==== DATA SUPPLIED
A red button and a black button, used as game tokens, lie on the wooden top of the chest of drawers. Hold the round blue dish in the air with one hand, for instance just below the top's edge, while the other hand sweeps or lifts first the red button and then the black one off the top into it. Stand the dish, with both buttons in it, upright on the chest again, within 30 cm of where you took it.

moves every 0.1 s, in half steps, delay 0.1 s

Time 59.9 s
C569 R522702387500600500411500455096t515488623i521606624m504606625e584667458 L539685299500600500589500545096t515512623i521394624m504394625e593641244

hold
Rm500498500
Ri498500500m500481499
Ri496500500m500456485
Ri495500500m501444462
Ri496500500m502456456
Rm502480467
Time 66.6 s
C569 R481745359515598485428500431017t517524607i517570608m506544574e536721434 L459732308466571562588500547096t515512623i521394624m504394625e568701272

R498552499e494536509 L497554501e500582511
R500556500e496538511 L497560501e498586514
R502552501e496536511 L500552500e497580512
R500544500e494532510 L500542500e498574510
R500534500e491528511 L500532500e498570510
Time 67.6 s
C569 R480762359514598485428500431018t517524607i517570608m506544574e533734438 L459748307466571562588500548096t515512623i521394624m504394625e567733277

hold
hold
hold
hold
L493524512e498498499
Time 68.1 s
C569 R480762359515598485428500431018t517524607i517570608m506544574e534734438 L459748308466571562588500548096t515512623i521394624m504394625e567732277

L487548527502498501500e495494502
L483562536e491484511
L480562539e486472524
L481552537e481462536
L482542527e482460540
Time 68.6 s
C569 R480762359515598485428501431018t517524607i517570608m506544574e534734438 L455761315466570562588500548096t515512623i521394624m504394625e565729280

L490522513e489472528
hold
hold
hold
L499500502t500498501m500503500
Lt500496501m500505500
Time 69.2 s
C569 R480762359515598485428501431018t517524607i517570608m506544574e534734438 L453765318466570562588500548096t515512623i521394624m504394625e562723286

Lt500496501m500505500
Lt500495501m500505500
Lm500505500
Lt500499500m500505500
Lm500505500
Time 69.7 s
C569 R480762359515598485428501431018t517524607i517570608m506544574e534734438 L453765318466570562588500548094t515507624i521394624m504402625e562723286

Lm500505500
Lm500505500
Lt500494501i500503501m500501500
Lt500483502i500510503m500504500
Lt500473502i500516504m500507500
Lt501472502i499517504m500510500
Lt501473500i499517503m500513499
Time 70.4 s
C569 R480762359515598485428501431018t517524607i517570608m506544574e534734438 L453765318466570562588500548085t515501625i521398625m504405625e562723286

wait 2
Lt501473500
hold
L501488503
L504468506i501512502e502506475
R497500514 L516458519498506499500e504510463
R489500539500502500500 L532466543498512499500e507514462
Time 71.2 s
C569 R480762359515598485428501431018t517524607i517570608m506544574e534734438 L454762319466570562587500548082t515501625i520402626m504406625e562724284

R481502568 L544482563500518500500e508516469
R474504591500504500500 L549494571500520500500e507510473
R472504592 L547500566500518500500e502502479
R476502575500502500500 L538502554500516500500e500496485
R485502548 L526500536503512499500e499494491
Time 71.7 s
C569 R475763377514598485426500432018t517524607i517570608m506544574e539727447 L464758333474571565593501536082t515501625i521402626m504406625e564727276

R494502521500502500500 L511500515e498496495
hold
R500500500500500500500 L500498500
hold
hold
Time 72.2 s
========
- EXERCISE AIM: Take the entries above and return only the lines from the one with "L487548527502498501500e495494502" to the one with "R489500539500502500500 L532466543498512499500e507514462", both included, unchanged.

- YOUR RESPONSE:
L487548527502498501500e495494502
L483562536e491484511
L480562539e486472524
L481552537e481462536
L482542527e482460540
Time 68.6 s
C569 R480762359515598485428501431018t517524607i517570608m506544574e534734438 L455761315466570562588500548096t515512623i521394624m504394625e565729280

L490522513e489472528
hold
hold
hold
L499500502t500498501m500503500
Lt500496501m500505500
Time 69.2 s
C569 R480762359515598485428501431018t517524607i517570608m506544574e534734438 L453765318466570562588500548096t515512623i521394624m504394625e562723286

Lt500496501m500505500
Lt500495501m500505500
Lm500505500
Lt500499500m500505500
Lm500505500
Time 69.7 s
C569 R480762359515598485428501431018t517524607i517570608m506544574e534734438 L453765318466570562588500548094t515507624i521394624m504402625e562723286

Lm500505500
Lm500505500
Lt500494501i500503501m500501500
Lt500483502i500510503m500504500
Lt500473502i500516504m500507500
Lt501472502i499517504m500510500
Lt501473500i499517503m500513499
Time 70.4 s
C569 R480762359515598485428501431018t517524607i517570608m506544574e534734438 L453765318466570562588500548085t515501625i521398625m504405625e562723286

wait 2
Lt501473500
hold
L501488503
L504468506i501512502e502506475
R497500514 L516458519498506499500e504510463
R489500539500502500500 L532466543498512499500e507514462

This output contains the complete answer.